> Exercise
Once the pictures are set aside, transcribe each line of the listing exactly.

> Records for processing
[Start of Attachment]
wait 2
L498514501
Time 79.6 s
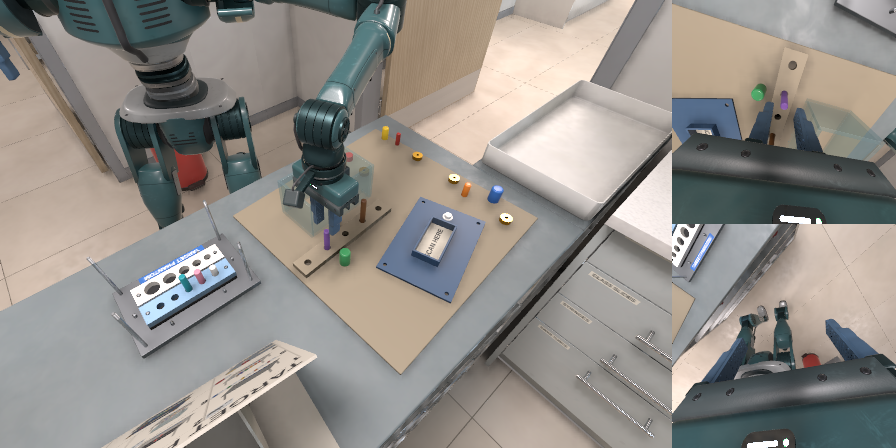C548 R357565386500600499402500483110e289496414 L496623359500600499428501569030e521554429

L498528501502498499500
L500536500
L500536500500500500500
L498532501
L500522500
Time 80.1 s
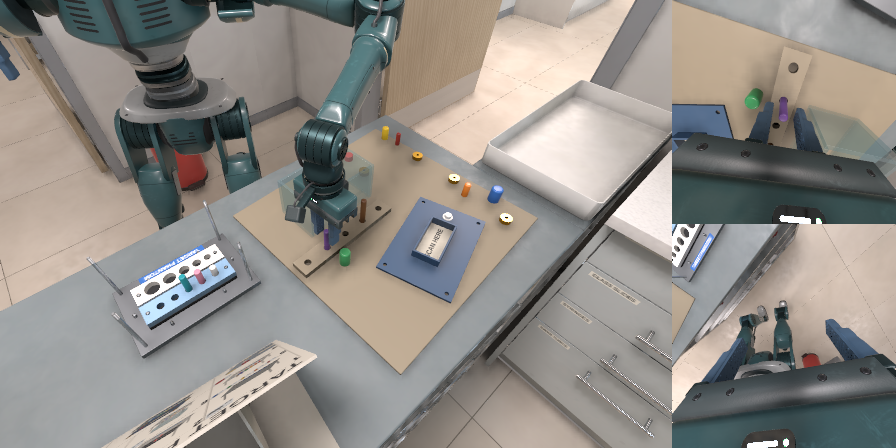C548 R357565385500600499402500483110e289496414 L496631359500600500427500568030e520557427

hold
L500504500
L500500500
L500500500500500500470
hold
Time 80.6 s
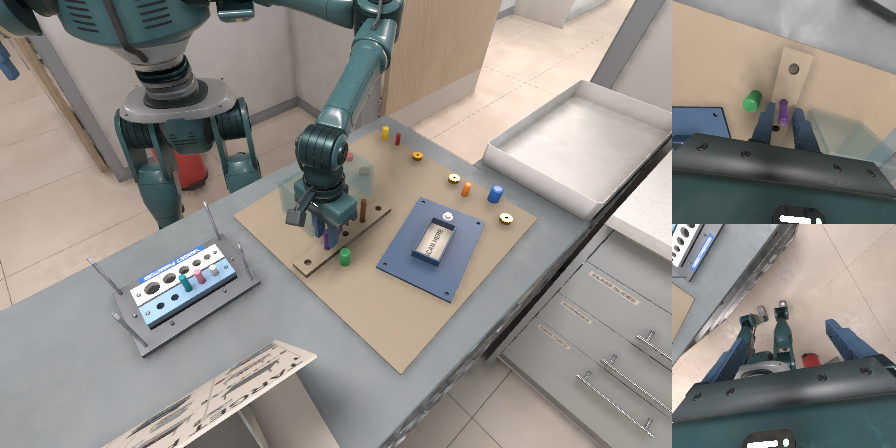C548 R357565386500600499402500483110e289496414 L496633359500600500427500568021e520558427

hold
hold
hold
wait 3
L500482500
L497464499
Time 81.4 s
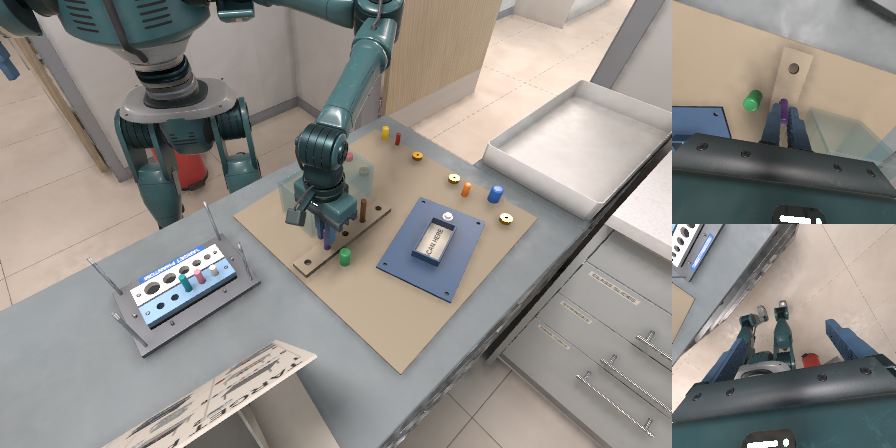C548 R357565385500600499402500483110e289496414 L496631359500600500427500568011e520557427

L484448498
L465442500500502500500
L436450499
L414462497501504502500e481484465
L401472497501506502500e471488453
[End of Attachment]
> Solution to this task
wait 2
L498514501
Time 79.6 s
C548 R357565386500600499402500483110e289496414 L496623359500600499428501569030e521554429

L498528501502498499500
L500536500
L500536500500500500500
L498532501
L500522500
Time 80.1 s
C548 R357565385500600499402500483110e289496414 L496631359500600500427500568030e520557427

hold
L500504500
L500500500
L500500500500500500470
hold
Time 80.6 s
C548 R357565386500600499402500483110e289496414 L496633359500600500427500568021e520558427

hold
hold
hold
wait 3
L500482500
L497464499
Time 81.4 s
C548 R357565385500600499402500483110e289496414 L496631359500600500427500568011e520557427

L484448498
L465442500500502500500
L436450499
L414462497501504502500e481484465
L401472497501506502500e471488453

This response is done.